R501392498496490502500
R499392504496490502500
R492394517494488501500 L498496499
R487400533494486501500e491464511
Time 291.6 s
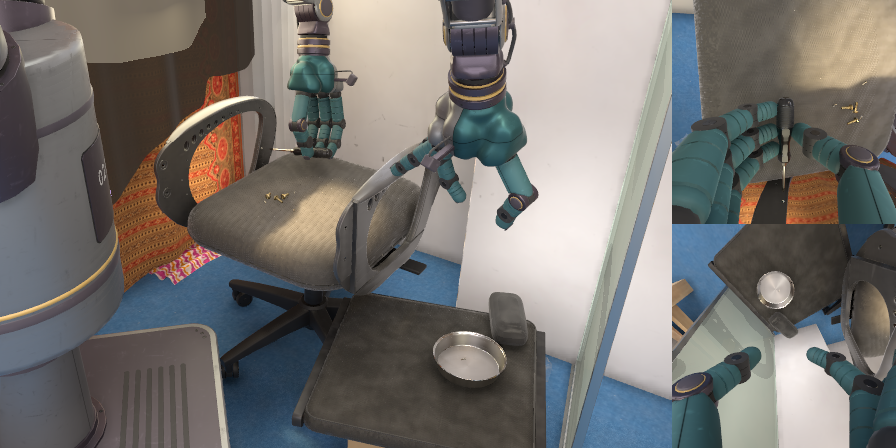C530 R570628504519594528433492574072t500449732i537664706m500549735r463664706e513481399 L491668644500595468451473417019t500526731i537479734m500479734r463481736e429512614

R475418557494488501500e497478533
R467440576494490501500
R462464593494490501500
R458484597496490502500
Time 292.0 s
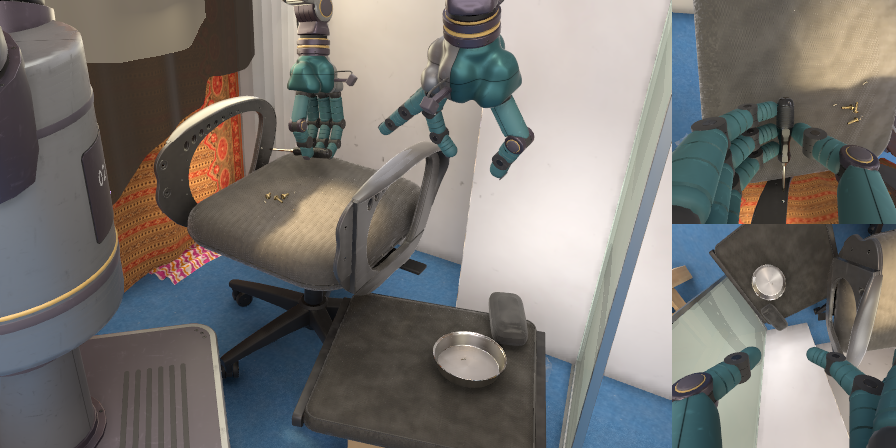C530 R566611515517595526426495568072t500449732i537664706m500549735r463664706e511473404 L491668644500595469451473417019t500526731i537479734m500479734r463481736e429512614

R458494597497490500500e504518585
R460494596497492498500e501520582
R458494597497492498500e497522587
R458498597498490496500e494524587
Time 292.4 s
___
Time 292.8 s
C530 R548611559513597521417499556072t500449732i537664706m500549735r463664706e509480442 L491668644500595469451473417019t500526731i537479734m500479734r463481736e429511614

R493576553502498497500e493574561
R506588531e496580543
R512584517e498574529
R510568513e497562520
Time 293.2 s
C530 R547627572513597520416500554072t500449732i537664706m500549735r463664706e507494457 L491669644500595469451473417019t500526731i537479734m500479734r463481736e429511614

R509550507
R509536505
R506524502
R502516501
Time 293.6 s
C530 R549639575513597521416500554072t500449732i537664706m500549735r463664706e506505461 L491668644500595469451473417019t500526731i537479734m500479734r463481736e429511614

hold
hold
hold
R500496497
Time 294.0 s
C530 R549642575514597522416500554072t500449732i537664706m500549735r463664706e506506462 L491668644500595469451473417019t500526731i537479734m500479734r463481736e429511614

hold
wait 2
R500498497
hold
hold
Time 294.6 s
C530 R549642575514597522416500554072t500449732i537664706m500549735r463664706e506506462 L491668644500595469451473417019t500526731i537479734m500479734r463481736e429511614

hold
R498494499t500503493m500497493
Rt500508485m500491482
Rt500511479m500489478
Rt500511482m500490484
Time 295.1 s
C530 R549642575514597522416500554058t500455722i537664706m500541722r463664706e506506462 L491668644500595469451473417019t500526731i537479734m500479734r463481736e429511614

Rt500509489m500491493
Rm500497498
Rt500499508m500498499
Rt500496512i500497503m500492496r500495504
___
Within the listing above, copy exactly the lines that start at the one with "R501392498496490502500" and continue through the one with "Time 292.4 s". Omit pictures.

R501392498496490502500
R499392504496490502500
R492394517494488501500 L498496499
R487400533494486501500e491464511
Time 291.6 s
C530 R570628504519594528433492574072t500449732i537664706m500549735r463664706e513481399 L491668644500595468451473417019t500526731i537479734m500479734r463481736e429512614

R475418557494488501500e497478533
R467440576494490501500
R462464593494490501500
R458484597496490502500
Time 292.0 s
C530 R566611515517595526426495568072t500449732i537664706m500549735r463664706e511473404 L491668644500595469451473417019t500526731i537479734m500479734r463481736e429512614

R458494597497490500500e504518585
R460494596497492498500e501520582
R458494597497492498500e497522587
R458498597498490496500e494524587
Time 292.4 s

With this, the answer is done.